CExA-project / ddc

DDC is a discrete domain computation library.
https://ddc.mdls.fr
Other
33 stars 5 forks source link

Performance issue with OpenMP deepcopies and/or ChunkSpan[] #193

Open blegouix opened 1 year ago

blegouix commented 1 year ago

There seems to be a performance issue with deepcopies and/or ChunkSpan[] with OpenMP, or the way they interact each other.

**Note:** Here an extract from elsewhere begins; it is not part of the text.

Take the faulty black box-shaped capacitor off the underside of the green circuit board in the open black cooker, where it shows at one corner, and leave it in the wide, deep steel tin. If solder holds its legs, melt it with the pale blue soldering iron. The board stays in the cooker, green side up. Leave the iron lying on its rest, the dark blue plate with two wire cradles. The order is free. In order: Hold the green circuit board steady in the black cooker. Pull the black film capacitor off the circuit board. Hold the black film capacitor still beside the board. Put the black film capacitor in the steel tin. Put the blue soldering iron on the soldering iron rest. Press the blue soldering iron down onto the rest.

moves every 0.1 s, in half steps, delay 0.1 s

The following branch is incredibly faster (like, 1000x) than Gysela/main when compiled with Kokkos_ENABLE_OPENMP=ON :

https://gitlab.maisondelasimulation.fr/gysela-developpers/voicexx/-/compare/main...debug_deepcopy_bracket

In fact, Gysela/main is extremelly slow with OpenMP, whereas all CPU threads are 100% used.

Note : for this demo I use the branch https://github.com/Maison-de-la-Simulation/ddc/pull/181 of DDC to get easy use of ChunkSpan(). The problematic lines are:

blegouix commented 10 months ago

We suspect it to impact only LayoutStride chunks

tpadioleau commented 8 months ago

In order to determine if it is a DDC issue I suggest we compare with the Kokkos equivalent code. If we notice the same behavior then we should close the issue.

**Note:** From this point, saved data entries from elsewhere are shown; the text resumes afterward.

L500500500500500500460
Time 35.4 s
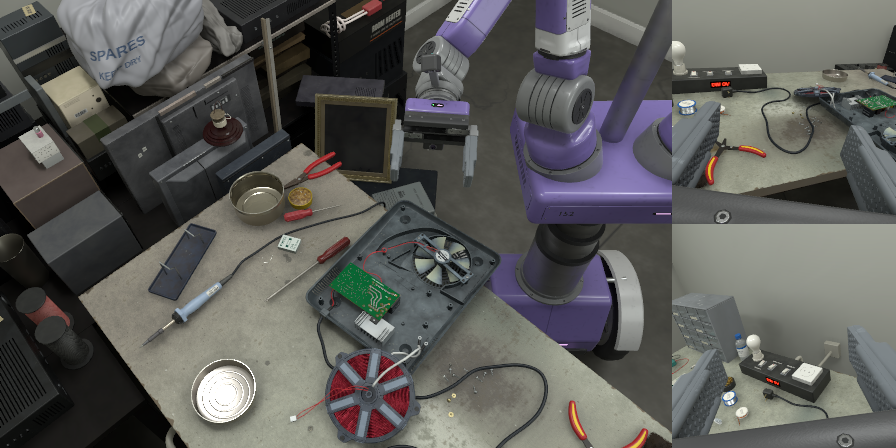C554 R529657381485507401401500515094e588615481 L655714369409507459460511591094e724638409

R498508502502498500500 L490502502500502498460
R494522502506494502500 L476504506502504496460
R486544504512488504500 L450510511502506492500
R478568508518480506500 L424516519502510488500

blegouix commented 7 months ago

We do not anymore use those kind of combinations of deep_copies and [] anywhere in our codes, and thus performance is back, maybe I can close the issue ? I think users just have to avoid it too.

tpadioleau commented 7 months ago

I don't see a good reason to avoid ddc::deepcopy/Kokkos::deep_copy. We just have shown that in some particular case it was suboptimal. I still think we need to understand why, what was the layout of arrays, their rank and the sizes.